ECSAS 2023 – Turin 26-29 July

Sisterhood and Solidarities: Women’s Movements in British India and South Africa

Presenter

HIRALAL KALPANA - UNIVERSITY OF KWAZULU-NATAL, HISTORICAL STUDIES, DURBAN, South Africa

Panel

03 – Changing Forms of Gendered Participation in Politico-ideological Movements in South Asia: Histories, Networks, (In)Visibilities

Abstract

Both India and South Africa have dealt with one common factor: colonialism and oppression. In India, women’s resistance to British rule must be viewed in the context of the Reform Movement of the late 19th century and the political events that unfolded in the early twentieth century. In South Africa, women’s resistance, first against colonialism and later apartheid manifested itself in the Satyagraha campaigns of 1907-1913 and the Defiance and anti-pass campaign of the 1950s.  Yet these women’s movements and resistance in India and South Africa were to impact each other, as their histories were inextricably linked and intertwined (the indenture system, Gandhi and Satyagraha, India’s support for the anti-apartheid movement). This paper examines women’s movements in India and South Africa, and how shared grievances and oppression led to collective bonds of sisterhood and feminist solidarity.
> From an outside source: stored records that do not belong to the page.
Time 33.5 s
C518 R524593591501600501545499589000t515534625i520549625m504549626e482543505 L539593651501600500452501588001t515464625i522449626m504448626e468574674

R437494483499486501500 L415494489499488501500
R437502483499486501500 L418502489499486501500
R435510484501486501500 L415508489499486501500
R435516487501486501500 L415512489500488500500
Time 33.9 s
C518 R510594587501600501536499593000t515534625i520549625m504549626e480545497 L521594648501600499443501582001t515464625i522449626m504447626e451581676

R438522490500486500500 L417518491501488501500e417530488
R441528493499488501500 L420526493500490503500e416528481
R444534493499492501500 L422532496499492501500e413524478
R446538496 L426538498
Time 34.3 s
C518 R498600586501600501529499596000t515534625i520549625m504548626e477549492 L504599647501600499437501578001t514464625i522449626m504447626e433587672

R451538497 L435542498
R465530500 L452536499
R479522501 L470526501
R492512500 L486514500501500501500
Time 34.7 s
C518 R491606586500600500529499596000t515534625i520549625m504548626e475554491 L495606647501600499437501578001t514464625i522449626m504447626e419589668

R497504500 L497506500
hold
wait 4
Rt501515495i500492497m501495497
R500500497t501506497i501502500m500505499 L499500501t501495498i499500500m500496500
It explores two key questions: How did the political and social milieu serve as a catalyst in raising the political consciousness of women in India and South Africa? How did it shape and define resistance and political ideologies and build collective and feminist solidarity across the continents?   Historicizing these movements in countries that are similar in tradition, history, and political participation, provides insight into trans-regional, trans-continental gendered modes of resistance,  ideological formations, and feminist solidarity in nationalist struggles.